Model Stability with Continuous Data Updates
Huiting Liu, Avinesh P.V.S., Siddharth Patwardhan, Peter Grasch,, Sachin Agarwal

TL;DR
This paper investigates the stability of NLP machine learning models under continuous data updates, highlighting how design choices and training strategies influence model jitter across various tasks.
Contribution
It introduces a methodology for assessing model stability and provides empirical insights into how architecture, input representation, and training strategies affect stability.
Findings
Non-RNN models are more stable than RNNs in classification tasks.
Pre-trained fastText embeddings enhance model stability.

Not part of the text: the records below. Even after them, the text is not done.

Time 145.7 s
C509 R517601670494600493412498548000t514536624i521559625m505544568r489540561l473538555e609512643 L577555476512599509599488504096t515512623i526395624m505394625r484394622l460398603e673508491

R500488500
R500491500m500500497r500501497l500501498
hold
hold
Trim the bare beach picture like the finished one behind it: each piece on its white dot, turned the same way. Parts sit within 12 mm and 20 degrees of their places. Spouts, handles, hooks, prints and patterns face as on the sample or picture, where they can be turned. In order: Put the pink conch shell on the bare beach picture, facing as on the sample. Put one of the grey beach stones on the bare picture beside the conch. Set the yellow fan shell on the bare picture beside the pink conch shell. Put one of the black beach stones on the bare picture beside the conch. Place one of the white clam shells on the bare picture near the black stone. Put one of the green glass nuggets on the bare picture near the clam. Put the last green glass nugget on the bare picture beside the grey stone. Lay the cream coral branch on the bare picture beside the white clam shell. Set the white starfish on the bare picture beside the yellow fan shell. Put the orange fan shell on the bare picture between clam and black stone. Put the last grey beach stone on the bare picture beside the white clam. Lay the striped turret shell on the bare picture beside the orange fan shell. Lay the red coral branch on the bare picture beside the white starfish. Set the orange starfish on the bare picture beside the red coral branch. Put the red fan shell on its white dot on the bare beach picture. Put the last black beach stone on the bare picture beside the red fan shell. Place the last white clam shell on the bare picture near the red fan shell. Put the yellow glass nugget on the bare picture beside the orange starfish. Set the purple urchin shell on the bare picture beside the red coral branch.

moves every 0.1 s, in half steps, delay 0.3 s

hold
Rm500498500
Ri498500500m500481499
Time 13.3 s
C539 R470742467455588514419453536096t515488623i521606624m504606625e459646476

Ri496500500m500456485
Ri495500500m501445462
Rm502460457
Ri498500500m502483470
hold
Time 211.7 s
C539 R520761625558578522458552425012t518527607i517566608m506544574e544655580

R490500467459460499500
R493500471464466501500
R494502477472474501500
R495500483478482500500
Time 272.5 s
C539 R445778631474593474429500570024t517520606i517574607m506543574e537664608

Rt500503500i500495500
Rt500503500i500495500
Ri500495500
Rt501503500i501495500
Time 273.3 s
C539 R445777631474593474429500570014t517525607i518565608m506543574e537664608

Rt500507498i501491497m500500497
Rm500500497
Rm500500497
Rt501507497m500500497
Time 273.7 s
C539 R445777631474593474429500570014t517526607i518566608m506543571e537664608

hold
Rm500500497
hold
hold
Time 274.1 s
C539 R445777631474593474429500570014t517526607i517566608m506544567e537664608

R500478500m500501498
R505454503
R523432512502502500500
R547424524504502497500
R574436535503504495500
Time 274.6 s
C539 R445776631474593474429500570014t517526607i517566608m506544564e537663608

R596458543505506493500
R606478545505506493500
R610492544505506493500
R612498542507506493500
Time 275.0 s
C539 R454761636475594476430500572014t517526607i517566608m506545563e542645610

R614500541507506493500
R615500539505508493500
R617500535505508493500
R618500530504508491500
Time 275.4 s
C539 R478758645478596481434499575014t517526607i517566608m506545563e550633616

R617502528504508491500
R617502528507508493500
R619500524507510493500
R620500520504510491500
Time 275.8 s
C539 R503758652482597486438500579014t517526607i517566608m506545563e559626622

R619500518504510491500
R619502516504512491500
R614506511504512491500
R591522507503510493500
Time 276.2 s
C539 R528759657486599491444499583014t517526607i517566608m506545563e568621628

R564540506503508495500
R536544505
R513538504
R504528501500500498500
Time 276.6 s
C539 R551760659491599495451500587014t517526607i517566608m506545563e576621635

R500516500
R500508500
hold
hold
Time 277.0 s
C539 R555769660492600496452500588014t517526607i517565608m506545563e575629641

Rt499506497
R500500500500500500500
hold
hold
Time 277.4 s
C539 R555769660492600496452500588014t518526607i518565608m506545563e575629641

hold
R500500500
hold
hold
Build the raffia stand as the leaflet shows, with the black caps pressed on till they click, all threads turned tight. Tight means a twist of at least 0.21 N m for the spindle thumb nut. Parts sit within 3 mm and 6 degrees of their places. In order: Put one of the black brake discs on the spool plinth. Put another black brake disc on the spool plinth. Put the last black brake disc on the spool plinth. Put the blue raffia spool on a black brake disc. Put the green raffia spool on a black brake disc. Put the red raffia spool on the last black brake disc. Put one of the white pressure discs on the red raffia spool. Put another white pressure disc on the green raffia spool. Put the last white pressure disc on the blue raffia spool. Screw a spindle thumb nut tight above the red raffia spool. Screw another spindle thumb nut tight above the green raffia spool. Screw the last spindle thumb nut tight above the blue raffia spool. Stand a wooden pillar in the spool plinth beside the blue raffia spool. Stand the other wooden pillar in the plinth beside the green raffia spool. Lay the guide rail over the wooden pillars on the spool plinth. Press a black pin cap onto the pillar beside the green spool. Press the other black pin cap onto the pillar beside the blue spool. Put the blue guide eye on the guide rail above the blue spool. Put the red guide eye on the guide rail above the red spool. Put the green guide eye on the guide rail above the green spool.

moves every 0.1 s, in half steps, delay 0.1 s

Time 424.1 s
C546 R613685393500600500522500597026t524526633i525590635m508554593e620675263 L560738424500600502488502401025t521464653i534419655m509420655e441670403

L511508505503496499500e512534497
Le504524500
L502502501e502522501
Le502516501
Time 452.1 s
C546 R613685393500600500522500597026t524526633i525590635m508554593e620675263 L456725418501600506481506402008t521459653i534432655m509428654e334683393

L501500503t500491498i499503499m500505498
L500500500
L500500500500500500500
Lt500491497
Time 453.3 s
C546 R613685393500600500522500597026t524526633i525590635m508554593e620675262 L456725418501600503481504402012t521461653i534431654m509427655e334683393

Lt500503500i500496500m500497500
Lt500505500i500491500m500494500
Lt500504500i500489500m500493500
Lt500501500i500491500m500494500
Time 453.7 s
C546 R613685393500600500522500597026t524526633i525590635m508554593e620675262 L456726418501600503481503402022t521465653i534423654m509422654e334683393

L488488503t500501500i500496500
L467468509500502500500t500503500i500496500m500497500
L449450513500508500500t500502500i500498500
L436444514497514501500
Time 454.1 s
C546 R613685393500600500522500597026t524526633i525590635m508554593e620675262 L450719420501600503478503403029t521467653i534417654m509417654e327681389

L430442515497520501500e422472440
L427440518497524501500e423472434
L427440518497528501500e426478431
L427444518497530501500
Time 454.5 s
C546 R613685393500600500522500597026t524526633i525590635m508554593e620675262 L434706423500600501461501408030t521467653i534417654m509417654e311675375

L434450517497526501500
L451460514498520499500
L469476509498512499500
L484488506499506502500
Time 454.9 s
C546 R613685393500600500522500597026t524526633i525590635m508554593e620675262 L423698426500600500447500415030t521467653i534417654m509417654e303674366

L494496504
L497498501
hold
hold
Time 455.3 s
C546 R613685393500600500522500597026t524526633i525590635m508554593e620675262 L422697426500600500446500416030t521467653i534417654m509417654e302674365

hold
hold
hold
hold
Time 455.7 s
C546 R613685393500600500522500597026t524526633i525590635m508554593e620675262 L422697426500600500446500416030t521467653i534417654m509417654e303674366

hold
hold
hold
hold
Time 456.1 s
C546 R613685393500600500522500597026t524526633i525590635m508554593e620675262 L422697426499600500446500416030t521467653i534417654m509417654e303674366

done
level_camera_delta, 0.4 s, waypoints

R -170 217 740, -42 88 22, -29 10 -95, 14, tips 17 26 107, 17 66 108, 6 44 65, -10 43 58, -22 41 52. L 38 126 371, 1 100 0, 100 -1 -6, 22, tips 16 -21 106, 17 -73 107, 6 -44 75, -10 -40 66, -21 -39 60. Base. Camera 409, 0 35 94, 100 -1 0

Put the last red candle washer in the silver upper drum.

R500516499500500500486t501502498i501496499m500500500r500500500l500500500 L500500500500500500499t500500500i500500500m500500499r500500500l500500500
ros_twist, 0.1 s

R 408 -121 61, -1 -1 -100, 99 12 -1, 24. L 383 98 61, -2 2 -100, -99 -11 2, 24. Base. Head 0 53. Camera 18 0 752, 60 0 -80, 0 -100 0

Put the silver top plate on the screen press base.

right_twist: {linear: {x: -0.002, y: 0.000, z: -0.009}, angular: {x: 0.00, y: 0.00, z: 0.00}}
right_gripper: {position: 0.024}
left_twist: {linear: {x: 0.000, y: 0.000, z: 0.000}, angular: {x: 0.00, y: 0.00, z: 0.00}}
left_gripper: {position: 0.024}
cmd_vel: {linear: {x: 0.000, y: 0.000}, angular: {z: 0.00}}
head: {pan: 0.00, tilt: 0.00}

Ensemble and incremental training strategies significantly improve stability.
Abstract
In this paper, we study the "stability" of machine learning (ML) models within the context of larger, complex NLP systems with continuous training data updates. For this study, we propose a methodology for the assessment of model stability (which we refer to as jitter under various experimental conditions. We find that model design choices, including network architecture and input representation, have a critical impact on stability through experiments on four text classification tasks and two sequence labeling tasks. In classification tasks, non-RNN-based models are observed to be more stable than RNN-based ones, while the encoder-decoder model is less stable in sequence labeling tasks. Moreover, input representations based on pre-trained fastText embeddings contribute to more stability than other choices. We also show that two learning strategies -- ensemble models and incremental…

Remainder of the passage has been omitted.